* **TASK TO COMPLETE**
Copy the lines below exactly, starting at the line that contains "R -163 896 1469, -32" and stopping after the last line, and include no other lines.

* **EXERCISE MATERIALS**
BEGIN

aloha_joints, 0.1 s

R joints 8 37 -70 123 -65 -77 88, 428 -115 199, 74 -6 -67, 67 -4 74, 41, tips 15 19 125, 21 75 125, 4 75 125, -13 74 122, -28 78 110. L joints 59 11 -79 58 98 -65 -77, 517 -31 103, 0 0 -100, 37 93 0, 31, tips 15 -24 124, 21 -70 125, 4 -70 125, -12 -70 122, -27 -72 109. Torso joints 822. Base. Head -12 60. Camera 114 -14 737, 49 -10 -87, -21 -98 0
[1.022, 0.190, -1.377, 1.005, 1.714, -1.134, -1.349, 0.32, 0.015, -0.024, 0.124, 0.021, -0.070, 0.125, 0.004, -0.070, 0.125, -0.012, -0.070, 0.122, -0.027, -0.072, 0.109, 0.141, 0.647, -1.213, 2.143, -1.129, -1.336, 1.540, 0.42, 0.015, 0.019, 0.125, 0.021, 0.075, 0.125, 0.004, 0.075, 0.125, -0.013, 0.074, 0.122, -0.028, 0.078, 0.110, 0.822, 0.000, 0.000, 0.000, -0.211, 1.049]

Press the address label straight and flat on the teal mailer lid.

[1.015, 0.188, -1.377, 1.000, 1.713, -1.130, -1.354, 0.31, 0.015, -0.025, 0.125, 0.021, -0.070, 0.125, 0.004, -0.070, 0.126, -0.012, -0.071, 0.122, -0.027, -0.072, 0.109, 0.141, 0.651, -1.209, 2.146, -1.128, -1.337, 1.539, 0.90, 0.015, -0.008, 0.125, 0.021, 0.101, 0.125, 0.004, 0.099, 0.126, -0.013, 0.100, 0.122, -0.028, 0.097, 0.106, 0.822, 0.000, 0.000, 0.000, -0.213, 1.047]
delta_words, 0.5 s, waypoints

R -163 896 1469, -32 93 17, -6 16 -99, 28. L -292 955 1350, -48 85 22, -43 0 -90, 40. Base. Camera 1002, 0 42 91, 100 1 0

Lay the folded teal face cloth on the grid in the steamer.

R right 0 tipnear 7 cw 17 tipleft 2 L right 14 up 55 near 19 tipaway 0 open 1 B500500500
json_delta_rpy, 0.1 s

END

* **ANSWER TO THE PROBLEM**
R -163 896 1469, -32 93 17, -6 16 -99, 28. L -292 955 1350, -48 85 22, -43 0 -90, 40. Base. Camera 1002, 0 42 91, 100 1 0

Lay the folded teal face cloth on the grid in the steamer.

R right 0 tipnear 7 cw 17 tipleft 2 L right 14 up 55 near 19 tipaway 0 open 1 B500500500
json_delta_rpy, 0.1 s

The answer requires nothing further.